The safety and scientific validity of this study is the responsibility of the study sponsor and investigators. Listing a study does not mean it has been evaluated by the U.S. Federal Government. Read our disclaimer for details. Identifier: NCT01679041
Recruitment Status : Terminated (Insufficient accruals; PI leaving site)
First Posted : September 5, 2012
Last Update Posted : November 25, 2013
Information provided by (Responsible Party):
Seah Lim M.D., Texas Oncology Cancer Center

Brief Summary:
The purpose of this study is to evaluate the toxicity and the effectiveness of high dose chemotherapy with HPC transplant Multiple Sclerosis that has failed at least two lines of therapy

Condition or disease Intervention/treatment Phase
Multiple Sclerosis Drug: Alemtuzumab Drug: Fludarabine Drug: Cyclophosphamide Phase 2

Detailed Description:

Multiple sclerosis is an inflammatory autoimmune disease characterized by loss of myelin and axonal damage, having typical contrast-enhanced MRI foci as an imaging counterpart. MS shows three main patterns of clinical course: relapsing/remitting, primary progressive and secondary progressive.Concerning disease pattern, secondary progressive is the standard indication, to avoid overtreatment in relapsing/remitting patients or ineffectual treatment in primary relapsing patients.

Currently, MS is the most common autoimmune disease that have been treated with autologous HPC transplants (Fagius et al, 2009; Burt et al, 2009; Saccardi et al, 2006). More than 350 consecutive cases have been reported by the EBMT over the last decade. Most patients who underwent autologous HPC transplant for MS in the early studies had secondary progressive MS, and relatively fewer had relapsing remitting disease, with a Kurtzke Expanded Disability Status Scale (EDSS) of 3.0-9.5 at the time of transplant. Significant objective and subjective improvements have been reported in up to 70% of these patients.
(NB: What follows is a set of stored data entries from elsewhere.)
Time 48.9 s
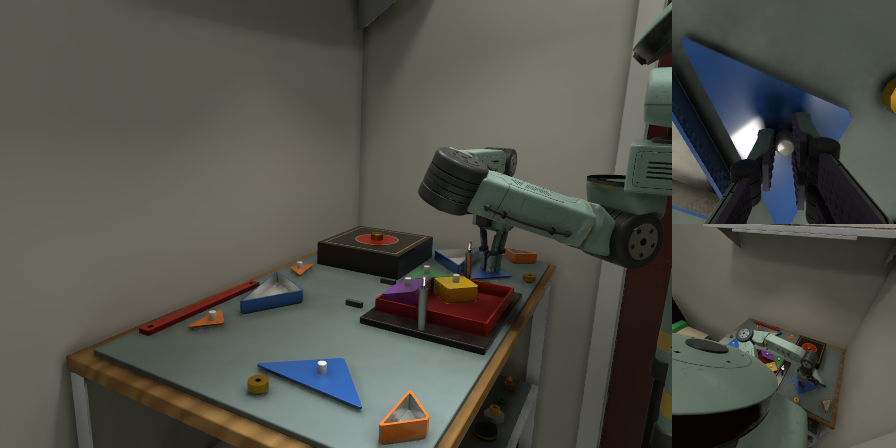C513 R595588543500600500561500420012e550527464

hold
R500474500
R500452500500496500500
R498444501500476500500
The following conditioning regimens will be used, with Alemtuzumab, Fludarabine, and Cyclophosphamide will be used for all patients. Prophylaxis of Acyclovir, Levaquin, and Fluconazole will be given to prevent infections. The autologous HPC will be infused within 48-72 hours of completing the chemotherapy. The patients will receive additional supportive care medications and treatments as necessary. Neutrophil engraftment will be defined as the day on which the ANC rises to > 500 cells/ml for two consecutive days. Platelet engraftment will be defined as the first day on which the platelet count rises to > 20,000/ml over a 7-day interval without transfusion support.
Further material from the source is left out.